Hanifah berusaha tetap tersenyum di depan Putra. Tentu saja, ia merasa tidak nyaman setelah mendengar kabar itu. Namun, ia tidak mungkin langsung menunjukkan kesedihan di depan sang murid.

Ibu Hanifah, yang sepertinya jadi kepikiran, pamit, lalu pergi meninggalkan ruang tamu. Hanifah memahami arah tujuan sang ibu pergi, yaitu ke kamar untuk menumpahkan isi hati ke bapak Hanifah.

Ia berusaha tenang sampai Putra selesai mengulang bacaan Al-Qur'an.

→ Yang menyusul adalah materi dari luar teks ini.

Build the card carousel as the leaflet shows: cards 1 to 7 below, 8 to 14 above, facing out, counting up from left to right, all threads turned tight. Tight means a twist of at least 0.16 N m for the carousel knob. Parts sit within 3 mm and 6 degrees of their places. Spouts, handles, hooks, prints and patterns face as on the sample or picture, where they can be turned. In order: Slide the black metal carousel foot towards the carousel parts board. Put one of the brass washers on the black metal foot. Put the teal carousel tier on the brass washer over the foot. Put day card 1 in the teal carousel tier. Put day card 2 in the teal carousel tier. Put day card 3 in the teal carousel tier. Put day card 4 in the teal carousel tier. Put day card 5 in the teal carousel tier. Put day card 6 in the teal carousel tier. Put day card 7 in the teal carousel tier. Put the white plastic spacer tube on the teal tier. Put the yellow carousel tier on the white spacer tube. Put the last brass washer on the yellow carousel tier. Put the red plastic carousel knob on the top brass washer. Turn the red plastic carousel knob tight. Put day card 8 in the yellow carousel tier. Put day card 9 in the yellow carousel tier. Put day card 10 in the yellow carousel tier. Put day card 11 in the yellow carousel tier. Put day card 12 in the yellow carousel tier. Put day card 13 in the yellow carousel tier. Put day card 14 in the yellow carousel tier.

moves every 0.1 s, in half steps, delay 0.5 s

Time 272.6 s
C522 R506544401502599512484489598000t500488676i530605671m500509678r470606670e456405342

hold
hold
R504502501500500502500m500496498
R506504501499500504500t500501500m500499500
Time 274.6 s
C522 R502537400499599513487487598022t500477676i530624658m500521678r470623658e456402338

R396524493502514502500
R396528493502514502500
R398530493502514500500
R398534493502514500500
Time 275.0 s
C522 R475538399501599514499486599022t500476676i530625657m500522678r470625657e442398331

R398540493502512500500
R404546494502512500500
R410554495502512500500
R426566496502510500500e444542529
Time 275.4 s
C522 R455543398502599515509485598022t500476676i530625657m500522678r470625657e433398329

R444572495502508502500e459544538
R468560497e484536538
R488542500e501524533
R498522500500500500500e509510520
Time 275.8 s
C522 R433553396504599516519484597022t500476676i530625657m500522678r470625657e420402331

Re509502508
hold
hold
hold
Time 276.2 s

Setelah Putra pamit, dirinya merenung sesaat, lalu mengunci pintu.

Ia mulai gelisah.

Kamar menjadi tempat yang tepat untuk ia kunjungi saat ini.

Hanifah pun duduk bersandar di tempat tidur, kaki diluruskan. Bantal ia taruh di atas kaki sebagai benda yang nyaman untuk menumpu tangan.

Ada dorongan dari dalam diri untuk mengeluarkan kesedihan yang sejak tadi ia tahan setelah mendengar kabar tentang Fadhil.

Ia sudah tahu sebuah kebenaran. Seharusnya ia mendengar langsung dari Fadhil, tetapi Allah memberi tahu dengan cara lain. Ya Allah, inikah jawaban yang ingin Engkau tunjukkan kepada saya? Perasaan tidak nyaman yang pernah saya rasakan apakah itu pertanda dari-Mu? Ya Allah berilah saya kekuatan dan ketenangan untuk menghadapi Fadhil.

Tanpa sadar, air mata telah luruh dari persembunyian.

Hanifah merasa lega karena sudah tidak ada lagi yang mengganjal dalam hati. Perasaanya semakin bertambah jelas, dan ia sadar Allah telah menguatkan ikatan antara dirinya dengan Fadhil.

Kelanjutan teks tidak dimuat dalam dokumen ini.